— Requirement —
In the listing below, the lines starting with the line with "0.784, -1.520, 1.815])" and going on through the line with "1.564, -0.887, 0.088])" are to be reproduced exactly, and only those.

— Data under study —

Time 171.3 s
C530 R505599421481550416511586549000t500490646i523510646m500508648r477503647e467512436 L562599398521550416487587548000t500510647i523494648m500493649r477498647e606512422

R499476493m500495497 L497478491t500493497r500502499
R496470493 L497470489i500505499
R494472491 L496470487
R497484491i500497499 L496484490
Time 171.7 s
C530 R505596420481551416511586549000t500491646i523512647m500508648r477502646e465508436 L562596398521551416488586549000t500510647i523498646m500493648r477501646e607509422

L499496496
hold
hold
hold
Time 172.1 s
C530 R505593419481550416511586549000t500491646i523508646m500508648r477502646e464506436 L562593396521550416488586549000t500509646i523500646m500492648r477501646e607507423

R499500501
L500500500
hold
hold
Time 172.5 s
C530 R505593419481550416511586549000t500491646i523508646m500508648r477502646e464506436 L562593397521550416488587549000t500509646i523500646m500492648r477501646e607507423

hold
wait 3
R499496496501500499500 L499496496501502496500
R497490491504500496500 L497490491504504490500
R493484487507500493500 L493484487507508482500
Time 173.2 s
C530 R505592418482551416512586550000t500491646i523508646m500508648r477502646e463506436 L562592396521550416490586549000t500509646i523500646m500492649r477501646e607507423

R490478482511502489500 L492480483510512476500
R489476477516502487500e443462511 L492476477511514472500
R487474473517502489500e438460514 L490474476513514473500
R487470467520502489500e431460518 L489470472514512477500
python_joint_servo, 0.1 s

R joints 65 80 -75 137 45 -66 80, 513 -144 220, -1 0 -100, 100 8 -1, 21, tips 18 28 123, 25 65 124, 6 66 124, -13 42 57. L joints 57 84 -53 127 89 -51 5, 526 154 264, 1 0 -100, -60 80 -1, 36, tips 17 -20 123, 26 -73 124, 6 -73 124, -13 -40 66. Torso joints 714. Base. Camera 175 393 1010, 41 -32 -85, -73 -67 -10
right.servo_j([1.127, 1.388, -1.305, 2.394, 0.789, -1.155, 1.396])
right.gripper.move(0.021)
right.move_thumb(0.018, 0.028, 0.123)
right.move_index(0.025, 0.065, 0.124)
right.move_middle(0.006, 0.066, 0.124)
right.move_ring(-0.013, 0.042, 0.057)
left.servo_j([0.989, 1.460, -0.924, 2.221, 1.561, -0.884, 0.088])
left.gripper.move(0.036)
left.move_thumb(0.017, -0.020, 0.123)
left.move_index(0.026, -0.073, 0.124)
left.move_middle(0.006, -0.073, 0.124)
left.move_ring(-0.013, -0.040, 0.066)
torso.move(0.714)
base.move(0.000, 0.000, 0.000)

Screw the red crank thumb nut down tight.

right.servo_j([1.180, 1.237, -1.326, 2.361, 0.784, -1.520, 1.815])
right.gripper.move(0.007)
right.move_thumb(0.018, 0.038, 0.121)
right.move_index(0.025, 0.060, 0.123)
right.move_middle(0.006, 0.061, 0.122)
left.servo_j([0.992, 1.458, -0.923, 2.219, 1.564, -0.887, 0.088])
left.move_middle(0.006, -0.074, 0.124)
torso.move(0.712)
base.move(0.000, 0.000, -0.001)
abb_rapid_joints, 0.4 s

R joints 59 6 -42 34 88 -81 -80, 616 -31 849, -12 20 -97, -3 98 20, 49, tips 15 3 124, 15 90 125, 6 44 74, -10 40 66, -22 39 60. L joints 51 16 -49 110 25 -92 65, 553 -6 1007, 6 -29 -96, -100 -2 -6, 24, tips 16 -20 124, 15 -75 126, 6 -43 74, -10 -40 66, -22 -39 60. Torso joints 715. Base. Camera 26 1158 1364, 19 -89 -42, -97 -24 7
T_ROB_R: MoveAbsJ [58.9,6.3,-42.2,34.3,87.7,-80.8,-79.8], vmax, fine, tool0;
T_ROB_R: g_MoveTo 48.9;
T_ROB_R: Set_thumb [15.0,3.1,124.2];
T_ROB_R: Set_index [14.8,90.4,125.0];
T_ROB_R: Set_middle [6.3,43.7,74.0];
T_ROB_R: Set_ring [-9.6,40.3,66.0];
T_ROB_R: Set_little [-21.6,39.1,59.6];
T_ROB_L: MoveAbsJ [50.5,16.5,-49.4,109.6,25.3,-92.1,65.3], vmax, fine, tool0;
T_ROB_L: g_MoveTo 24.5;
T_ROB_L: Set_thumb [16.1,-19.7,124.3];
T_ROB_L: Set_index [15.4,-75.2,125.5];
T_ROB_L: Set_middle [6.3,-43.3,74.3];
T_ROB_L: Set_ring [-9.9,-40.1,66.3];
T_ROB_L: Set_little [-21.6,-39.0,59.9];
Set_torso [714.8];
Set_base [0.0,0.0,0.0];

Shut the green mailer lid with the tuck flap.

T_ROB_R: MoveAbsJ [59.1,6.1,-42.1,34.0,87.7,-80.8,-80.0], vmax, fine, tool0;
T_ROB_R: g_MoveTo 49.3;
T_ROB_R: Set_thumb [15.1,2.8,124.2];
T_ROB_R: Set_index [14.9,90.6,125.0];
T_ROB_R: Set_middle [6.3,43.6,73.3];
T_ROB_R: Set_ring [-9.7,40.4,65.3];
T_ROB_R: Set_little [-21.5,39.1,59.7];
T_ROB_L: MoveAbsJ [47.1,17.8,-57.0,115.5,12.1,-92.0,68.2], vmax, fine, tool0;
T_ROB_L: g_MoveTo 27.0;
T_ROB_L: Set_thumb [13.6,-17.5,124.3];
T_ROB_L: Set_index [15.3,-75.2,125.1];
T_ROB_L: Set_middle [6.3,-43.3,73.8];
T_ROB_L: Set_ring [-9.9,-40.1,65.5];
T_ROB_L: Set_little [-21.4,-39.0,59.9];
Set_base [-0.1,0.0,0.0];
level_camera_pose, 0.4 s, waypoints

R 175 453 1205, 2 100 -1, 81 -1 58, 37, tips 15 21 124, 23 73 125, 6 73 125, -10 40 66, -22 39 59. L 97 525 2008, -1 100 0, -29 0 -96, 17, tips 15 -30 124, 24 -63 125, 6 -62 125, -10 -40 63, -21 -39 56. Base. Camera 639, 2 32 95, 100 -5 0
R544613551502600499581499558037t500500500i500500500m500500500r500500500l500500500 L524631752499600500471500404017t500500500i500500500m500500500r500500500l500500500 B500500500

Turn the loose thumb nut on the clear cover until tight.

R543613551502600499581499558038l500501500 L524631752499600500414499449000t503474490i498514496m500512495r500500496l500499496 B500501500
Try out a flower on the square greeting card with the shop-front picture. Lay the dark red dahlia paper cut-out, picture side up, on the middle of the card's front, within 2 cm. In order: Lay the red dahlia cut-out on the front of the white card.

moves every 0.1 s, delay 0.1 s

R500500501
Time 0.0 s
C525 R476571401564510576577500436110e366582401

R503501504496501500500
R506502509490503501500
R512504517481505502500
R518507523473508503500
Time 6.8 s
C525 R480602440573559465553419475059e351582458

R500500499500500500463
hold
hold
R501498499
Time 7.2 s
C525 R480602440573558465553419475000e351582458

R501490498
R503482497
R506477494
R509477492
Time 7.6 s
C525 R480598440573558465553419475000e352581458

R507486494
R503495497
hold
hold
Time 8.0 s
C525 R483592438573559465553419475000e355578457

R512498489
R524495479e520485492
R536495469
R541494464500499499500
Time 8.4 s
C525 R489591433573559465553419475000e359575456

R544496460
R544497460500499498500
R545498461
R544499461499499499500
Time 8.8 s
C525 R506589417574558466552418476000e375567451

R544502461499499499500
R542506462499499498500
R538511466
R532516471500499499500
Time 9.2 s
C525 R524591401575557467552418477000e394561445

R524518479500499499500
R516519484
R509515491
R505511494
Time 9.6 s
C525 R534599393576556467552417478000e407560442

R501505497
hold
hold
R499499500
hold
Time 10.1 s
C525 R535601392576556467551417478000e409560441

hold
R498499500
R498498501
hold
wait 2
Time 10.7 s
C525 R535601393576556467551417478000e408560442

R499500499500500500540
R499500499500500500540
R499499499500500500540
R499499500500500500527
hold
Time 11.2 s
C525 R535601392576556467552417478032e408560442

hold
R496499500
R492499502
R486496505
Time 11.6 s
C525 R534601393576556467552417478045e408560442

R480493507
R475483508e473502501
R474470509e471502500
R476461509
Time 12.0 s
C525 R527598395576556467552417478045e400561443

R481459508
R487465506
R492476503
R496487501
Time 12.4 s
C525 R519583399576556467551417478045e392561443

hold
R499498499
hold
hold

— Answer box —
right.servo_j([1.180, 1.237, -1.326, 2.361, 0.784, -1.520, 1.815])
right.gripper.move(0.007)
right.move_thumb(0.018, 0.038, 0.121)
right.move_index(0.025, 0.060, 0.123)
right.move_middle(0.006, 0.061, 0.122)
left.servo_j([0.992, 1.458, -0.923, 2.219, 1.564, -0.887, 0.088])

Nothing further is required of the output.